It is time, before the coming Republican primaries, for me to say something I first formed 40 years ago. Before the pundits spew out the stereotype about disaffected white men voting for the likes of Trump and Cruz, let me say this, I am a white man (even an older white man), my three sons are white men, my two little grandson are budding white men and we do not support the mindless, ignorant and dangerous nonsense coming out of these two and the others in the Republican campaign. Stereotypes of all sorts are false and this one is a great and demeaning falsehood.
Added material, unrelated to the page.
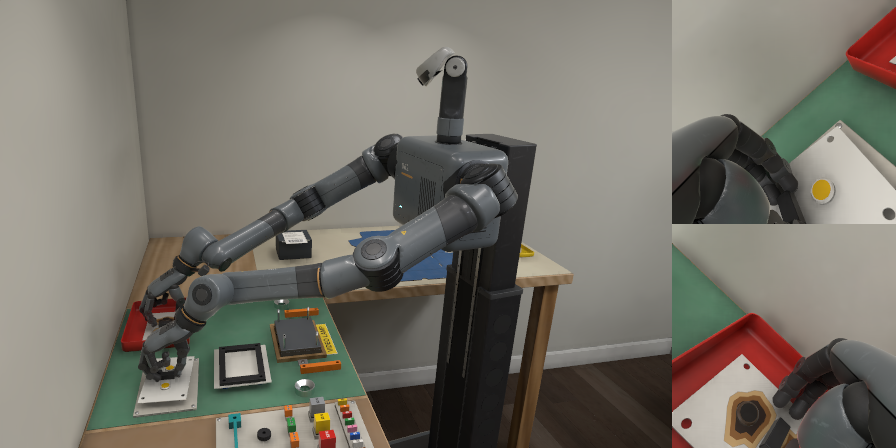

I have spent the last 45 years associating and working with white men who have been working for the rights of the working class, civil rights, immigrant rights, gay rights, religious freedom and understanding, women’s right, and the freedom of people’s around the world for the right not to live under the heel of economic and political subjugation. The opportunity to work with people who share these values, whether, black, women, gay, hispanic, asian or white men, gives freedom to us all. Nothing is lost rather so much is gained.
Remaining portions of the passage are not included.